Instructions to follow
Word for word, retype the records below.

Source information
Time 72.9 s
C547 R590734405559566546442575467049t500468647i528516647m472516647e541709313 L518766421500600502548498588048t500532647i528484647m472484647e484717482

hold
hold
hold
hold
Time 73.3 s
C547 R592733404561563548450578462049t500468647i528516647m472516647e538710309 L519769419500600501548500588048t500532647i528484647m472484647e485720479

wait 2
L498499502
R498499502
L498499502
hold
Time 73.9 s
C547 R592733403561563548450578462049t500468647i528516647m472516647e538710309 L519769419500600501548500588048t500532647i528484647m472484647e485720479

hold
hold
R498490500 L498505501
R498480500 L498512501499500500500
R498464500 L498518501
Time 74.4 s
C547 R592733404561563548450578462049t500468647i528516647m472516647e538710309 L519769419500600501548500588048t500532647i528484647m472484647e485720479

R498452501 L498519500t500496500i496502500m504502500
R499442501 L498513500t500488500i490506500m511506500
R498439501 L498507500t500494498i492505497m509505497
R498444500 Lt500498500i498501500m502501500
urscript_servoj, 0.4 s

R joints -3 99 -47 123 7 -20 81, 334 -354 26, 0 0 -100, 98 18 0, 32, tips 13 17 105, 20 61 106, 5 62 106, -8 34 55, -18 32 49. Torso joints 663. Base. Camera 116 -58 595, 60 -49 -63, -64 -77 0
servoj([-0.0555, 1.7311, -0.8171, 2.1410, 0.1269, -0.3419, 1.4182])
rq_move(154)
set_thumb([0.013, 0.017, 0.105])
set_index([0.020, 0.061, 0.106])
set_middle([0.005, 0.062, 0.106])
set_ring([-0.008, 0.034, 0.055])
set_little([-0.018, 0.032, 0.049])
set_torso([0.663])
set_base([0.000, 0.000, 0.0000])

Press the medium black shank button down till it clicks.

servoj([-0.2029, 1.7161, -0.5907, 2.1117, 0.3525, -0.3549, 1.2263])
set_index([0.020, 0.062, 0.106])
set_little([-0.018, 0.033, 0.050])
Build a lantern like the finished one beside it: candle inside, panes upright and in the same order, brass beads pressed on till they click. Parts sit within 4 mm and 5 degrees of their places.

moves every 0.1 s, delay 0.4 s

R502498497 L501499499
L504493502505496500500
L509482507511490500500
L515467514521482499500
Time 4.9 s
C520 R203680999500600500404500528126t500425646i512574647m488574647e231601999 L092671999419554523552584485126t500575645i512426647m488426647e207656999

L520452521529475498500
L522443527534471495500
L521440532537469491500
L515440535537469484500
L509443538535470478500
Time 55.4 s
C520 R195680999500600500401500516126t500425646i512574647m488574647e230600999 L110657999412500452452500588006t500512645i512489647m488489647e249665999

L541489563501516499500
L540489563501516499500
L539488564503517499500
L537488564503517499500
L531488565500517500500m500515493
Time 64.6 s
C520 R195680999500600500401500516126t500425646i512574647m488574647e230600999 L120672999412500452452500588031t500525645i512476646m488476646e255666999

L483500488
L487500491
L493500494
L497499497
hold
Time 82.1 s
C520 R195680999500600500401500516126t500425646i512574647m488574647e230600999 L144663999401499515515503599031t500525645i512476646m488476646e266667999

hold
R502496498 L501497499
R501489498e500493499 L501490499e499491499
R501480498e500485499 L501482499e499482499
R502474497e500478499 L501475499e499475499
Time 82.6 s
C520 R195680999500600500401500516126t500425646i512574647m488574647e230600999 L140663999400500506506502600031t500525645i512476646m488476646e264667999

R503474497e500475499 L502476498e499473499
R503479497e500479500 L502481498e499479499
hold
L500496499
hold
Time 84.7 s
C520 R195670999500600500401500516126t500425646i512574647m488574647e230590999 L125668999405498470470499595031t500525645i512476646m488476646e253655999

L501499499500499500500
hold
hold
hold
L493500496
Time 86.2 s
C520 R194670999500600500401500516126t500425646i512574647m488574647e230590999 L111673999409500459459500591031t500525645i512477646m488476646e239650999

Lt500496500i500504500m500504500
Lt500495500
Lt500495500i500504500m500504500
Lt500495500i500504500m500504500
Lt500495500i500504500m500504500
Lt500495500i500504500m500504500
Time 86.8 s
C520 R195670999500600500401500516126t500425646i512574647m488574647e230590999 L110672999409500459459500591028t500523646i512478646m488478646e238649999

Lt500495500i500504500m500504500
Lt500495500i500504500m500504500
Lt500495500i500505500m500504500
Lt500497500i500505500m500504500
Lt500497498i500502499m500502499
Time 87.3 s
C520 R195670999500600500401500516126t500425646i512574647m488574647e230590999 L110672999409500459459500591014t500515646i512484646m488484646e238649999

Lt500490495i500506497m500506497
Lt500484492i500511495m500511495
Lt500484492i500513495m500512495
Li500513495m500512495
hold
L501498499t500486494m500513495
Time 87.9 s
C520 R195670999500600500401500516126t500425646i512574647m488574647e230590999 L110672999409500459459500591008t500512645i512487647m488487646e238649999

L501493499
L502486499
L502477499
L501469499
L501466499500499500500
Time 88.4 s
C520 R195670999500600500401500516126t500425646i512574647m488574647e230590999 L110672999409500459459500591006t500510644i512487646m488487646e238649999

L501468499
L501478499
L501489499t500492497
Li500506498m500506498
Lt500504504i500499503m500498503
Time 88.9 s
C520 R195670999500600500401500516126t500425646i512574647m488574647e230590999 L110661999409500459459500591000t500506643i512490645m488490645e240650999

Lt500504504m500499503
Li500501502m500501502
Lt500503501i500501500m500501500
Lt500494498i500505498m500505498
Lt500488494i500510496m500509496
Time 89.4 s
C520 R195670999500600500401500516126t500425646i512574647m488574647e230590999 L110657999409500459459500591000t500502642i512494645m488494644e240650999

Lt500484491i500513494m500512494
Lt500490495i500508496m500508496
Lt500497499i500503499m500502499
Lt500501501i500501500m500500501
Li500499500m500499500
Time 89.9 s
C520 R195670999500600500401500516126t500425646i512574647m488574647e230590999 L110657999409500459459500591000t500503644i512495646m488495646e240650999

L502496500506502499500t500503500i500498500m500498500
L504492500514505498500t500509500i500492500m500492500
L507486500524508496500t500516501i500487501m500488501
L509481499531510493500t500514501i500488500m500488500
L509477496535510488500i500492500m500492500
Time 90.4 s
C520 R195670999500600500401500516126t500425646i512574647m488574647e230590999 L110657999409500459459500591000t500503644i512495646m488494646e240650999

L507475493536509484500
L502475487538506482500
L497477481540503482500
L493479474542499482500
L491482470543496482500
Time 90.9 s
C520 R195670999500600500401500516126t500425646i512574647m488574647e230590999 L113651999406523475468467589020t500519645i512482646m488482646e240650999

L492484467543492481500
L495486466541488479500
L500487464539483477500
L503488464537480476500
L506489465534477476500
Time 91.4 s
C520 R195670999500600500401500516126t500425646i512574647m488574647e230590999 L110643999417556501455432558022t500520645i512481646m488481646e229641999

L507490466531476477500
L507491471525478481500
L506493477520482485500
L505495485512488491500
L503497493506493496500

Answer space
Time 72.9 s
C547 R590734405559566546442575467049t500468647i528516647m472516647e541709313 L518766421500600502548498588048t500532647i528484647m472484647e484717482

hold
hold
hold
hold
Time 73.3 s
C547 R592733404561563548450578462049t500468647i528516647m472516647e538710309 L519769419500600501548500588048t500532647i528484647m472484647e485720479

wait 2
L498499502
R498499502
L498499502
hold
Time 73.9 s
C547 R592733403561563548450578462049t500468647i528516647m472516647e538710309 L519769419500600501548500588048t500532647i528484647m472484647e485720479

hold
hold
R498490500 L498505501
R498480500 L498512501499500500500
R498464500 L498518501
Time 74.4 s
C547 R592733404561563548450578462049t500468647i528516647m472516647e538710309 L519769419500600501548500588048t500532647i528484647m472484647e485720479

R498452501 L498519500t500496500i496502500m504502500
R499442501 L498513500t500488500i490506500m511506500
R498439501 L498507500t500494498i492505497m509505497
R498444500 Lt500498500i498501500m502501500
urscript_servoj, 0.4 s

R joints -3 99 -47 123 7 -20 81, 334 -354 26, 0 0 -100, 98 18 0, 32, tips 13 17 105, 20 61 106, 5 62 106, -8 34 55, -18 32 49. Torso joints 663. Base. Camera 116 -58 595, 60 -49 -63, -64 -77 0
servoj([-0.0555, 1.7311, -0.8171, 2.1410, 0.1269, -0.3419, 1.4182])
rq_move(154)
set_thumb([0.013, 0.017, 0.105])
set_index([0.020, 0.061, 0.106])
set_middle([0.005, 0.062, 0.106])
set_ring([-0.008, 0.034, 0.055])
set_little([-0.018, 0.032, 0.049])
set_torso([0.663])
set_base([0.000, 0.000, 0.0000])

Press the medium black shank button down till it clicks.

servoj([-0.2029, 1.7161, -0.5907, 2.1117, 0.3525, -0.3549, 1.2263])
set_index([0.020, 0.062, 0.106])
set_little([-0.018, 0.033, 0.050])
Build a lantern like the finished one beside it: candle inside, panes upright and in the same order, brass beads pressed on till they click. Parts sit within 4 mm and 5 degrees of their places.

moves every 0.1 s, delay 0.4 s

R502498497 L501499499
L504493502505496500500
L509482507511490500500
L515467514521482499500
Time 4.9 s
C520 R203680999500600500404500528126t500425646i512574647m488574647e231601999 L092671999419554523552584485126t500575645i512426647m488426647e207656999

L520452521529475498500
L522443527534471495500
L521440532537469491500
L515440535537469484500
L509443538535470478500
Time 55.4 s
C520 R195680999500600500401500516126t500425646i512574647m488574647e230600999 L110657999412500452452500588006t500512645i512489647m488489647e249665999

L541489563501516499500
L540489563501516499500
L539488564503517499500
L537488564503517499500
L531488565500517500500m500515493
Time 64.6 s
C520 R195680999500600500401500516126t500425646i512574647m488574647e230600999 L120672999412500452452500588031t500525645i512476646m488476646e255666999

L483500488
L487500491
L493500494
L497499497
hold
Time 82.1 s
C520 R195680999500600500401500516126t500425646i512574647m488574647e230600999 L144663999401499515515503599031t500525645i512476646m488476646e266667999

hold
R502496498 L501497499
R501489498e500493499 L501490499e499491499
R501480498e500485499 L501482499e499482499
R502474497e500478499 L501475499e499475499
Time 82.6 s
C520 R195680999500600500401500516126t500425646i512574647m488574647e230600999 L140663999400500506506502600031t500525645i512476646m488476646e264667999

R503474497e500475499 L502476498e499473499
R503479497e500479500 L502481498e499479499
hold
L500496499
hold
Time 84.7 s
C520 R195670999500600500401500516126t500425646i512574647m488574647e230590999 L125668999405498470470499595031t500525645i512476646m488476646e253655999

L501499499500499500500
hold
hold
hold
L493500496
Time 86.2 s
C520 R194670999500600500401500516126t500425646i512574647m488574647e230590999 L111673999409500459459500591031t500525645i512477646m488476646e239650999

Lt500496500i500504500m500504500
Lt500495500
Lt500495500i500504500m500504500
Lt500495500i500504500m500504500
Lt500495500i500504500m500504500
Lt500495500i500504500m500504500
Time 86.8 s
C520 R195670999500600500401500516126t500425646i512574647m488574647e230590999 L110672999409500459459500591028t500523646i512478646m488478646e238649999

Lt500495500i500504500m500504500
Lt500495500i500504500m500504500
Lt500495500i500505500m500504500
Lt500497500i500505500m500504500
Lt500497498i500502499m500502499
Time 87.3 s
C520 R195670999500600500401500516126t500425646i512574647m488574647e230590999 L110672999409500459459500591014t500515646i512484646m488484646e238649999

Lt500490495i500506497m500506497
Lt500484492i500511495m500511495
Lt500484492i500513495m500512495
Li500513495m500512495
hold
L501498499t500486494m500513495
Time 87.9 s
C520 R195670999500600500401500516126t500425646i512574647m488574647e230590999 L110672999409500459459500591008t500512645i512487647m488487646e238649999

L501493499
L502486499
L502477499
L501469499
L501466499500499500500
Time 88.4 s
C520 R195670999500600500401500516126t500425646i512574647m488574647e230590999 L110672999409500459459500591006t500510644i512487646m488487646e238649999

L501468499
L501478499
L501489499t500492497
Li500506498m500506498
Lt500504504i500499503m500498503
Time 88.9 s
C520 R195670999500600500401500516126t500425646i512574647m488574647e230590999 L110661999409500459459500591000t500506643i512490645m488490645e240650999

Lt500504504m500499503
Li500501502m500501502
Lt500503501i500501500m500501500
Lt500494498i500505498m500505498
Lt500488494i500510496m500509496
Time 89.4 s
C520 R195670999500600500401500516126t500425646i512574647m488574647e230590999 L110657999409500459459500591000t500502642i512494645m488494644e240650999

Lt500484491i500513494m500512494
Lt500490495i500508496m500508496
Lt500497499i500503499m500502499
Lt500501501i500501500m500500501
Li500499500m500499500
Time 89.9 s
C520 R195670999500600500401500516126t500425646i512574647m488574647e230590999 L110657999409500459459500591000t500503644i512495646m488495646e240650999

L502496500506502499500t500503500i500498500m500498500
L504492500514505498500t500509500i500492500m500492500
L507486500524508496500t500516501i500487501m500488501
L509481499531510493500t500514501i500488500m500488500
L509477496535510488500i500492500m500492500
Time 90.4 s
C520 R195670999500600500401500516126t500425646i512574647m488574647e230590999 L110657999409500459459500591000t500503644i512495646m488494646e240650999

L507475493536509484500
L502475487538506482500
L497477481540503482500
L493479474542499482500
L491482470543496482500
Time 90.9 s
C520 R195670999500600500401500516126t500425646i512574647m488574647e230590999 L113651999406523475468467589020t500519645i512482646m488482646e240650999

L492484467543492481500
L495486466541488479500
L500487464539483477500
L503488464537480476500
L506489465534477476500
Time 91.4 s
C520 R195670999500600500401500516126t500425646i512574647m488574647e230590999 L110643999417556501455432558022t500520645i512481646m488481646e229641999

L507490466531476477500
L507491471525478481500
L506493477520482485500
L505495485512488491500
L503497493506493496500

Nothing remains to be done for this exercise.